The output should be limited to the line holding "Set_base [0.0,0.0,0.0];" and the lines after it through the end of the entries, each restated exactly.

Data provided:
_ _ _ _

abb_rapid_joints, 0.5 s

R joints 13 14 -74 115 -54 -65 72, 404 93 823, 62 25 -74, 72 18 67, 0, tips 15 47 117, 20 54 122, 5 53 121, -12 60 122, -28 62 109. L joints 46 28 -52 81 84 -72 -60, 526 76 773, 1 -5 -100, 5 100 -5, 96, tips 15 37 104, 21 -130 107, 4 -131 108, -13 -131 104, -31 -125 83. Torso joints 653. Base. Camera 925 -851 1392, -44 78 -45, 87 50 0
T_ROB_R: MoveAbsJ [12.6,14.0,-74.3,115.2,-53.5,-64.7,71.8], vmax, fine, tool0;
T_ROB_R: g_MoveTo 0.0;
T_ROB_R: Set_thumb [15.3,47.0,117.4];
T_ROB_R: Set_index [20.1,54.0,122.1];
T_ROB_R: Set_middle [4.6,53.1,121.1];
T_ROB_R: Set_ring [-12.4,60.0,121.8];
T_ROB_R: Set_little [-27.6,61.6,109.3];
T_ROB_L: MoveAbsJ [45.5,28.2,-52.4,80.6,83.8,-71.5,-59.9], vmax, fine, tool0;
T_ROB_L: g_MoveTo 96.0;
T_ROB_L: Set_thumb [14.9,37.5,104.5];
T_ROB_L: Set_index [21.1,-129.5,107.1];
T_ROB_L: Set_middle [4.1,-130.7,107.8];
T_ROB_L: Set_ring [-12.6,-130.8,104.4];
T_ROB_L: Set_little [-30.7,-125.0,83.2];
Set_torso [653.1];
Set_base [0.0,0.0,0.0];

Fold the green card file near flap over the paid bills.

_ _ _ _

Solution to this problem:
Set_base [0.0,0.0,0.0];

Fold the green card file near flap over the paid bills.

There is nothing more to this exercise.